The offshore wind industry is in crisis. Already this year, projects across Europe and the United States have been delayed or shelved thanks to a “perfect storm of supply chain delays, design flaws and higher costs” just when added clean energy capacity is needed the most. "If this turns into a prolonged pause of projects then without a doubt a lot of the 2030 renewables goals will be under pressure," Jon Wallace, an investment manager at Jupiter Asset Management, was quoted by Reuters this week.

The turmoil throughout the industry has certainly given investors pause, and has scared potential investors away from beginning new offshore wind projects in the near term. Just this month, a renewable energy auction in the United Kingdom failed to attract a single bid from offshore wind developers. The major deterrent in both European and U.S. markets is sharply rising costs related to offshore wind development. 

“The expense associated with a typical US offshore project, before bonus tax credits related to the Inflation Reduction Act, has increased by 57% since 2021,” Bloomberg reported in August, citing figures from BloombergNEF. “Inflation in the cost of components and labor explain about 40% of that and the rest is tied to rising interest rates.” Indeed, offshore wind is currently two to five times more expensive than its onshore counterpart. 

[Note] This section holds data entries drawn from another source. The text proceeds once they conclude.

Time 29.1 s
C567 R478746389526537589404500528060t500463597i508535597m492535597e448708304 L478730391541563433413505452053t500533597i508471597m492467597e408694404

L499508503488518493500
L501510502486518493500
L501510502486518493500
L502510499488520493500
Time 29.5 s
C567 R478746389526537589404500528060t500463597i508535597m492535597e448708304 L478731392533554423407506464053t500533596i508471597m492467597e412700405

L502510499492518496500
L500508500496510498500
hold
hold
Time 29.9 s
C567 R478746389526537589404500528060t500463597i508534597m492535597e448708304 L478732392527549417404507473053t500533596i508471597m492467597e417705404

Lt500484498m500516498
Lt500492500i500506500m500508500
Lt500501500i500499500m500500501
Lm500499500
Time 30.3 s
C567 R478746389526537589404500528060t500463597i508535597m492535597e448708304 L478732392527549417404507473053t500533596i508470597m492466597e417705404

This extreme price hike doesn’t just spell trouble for potential future offshore developments; it’s also a big problem for deals that have already been inked. Any long-term development contracts signed before prices skyrocketed must either comprehensively re-negotiate those deals or shelve the project altogether. 

The 50th anniversary of SPE Offshore Europe took place against the backdrop of this crisis last month in Aberdeen, Scotland. The purpose of the conference was to plan for the future of Europe’s offshore wind industry, a tall order in these times of turmoil. Four major themes emerged from the conference, according to reporting from analytics firm KcKinsey & Company. 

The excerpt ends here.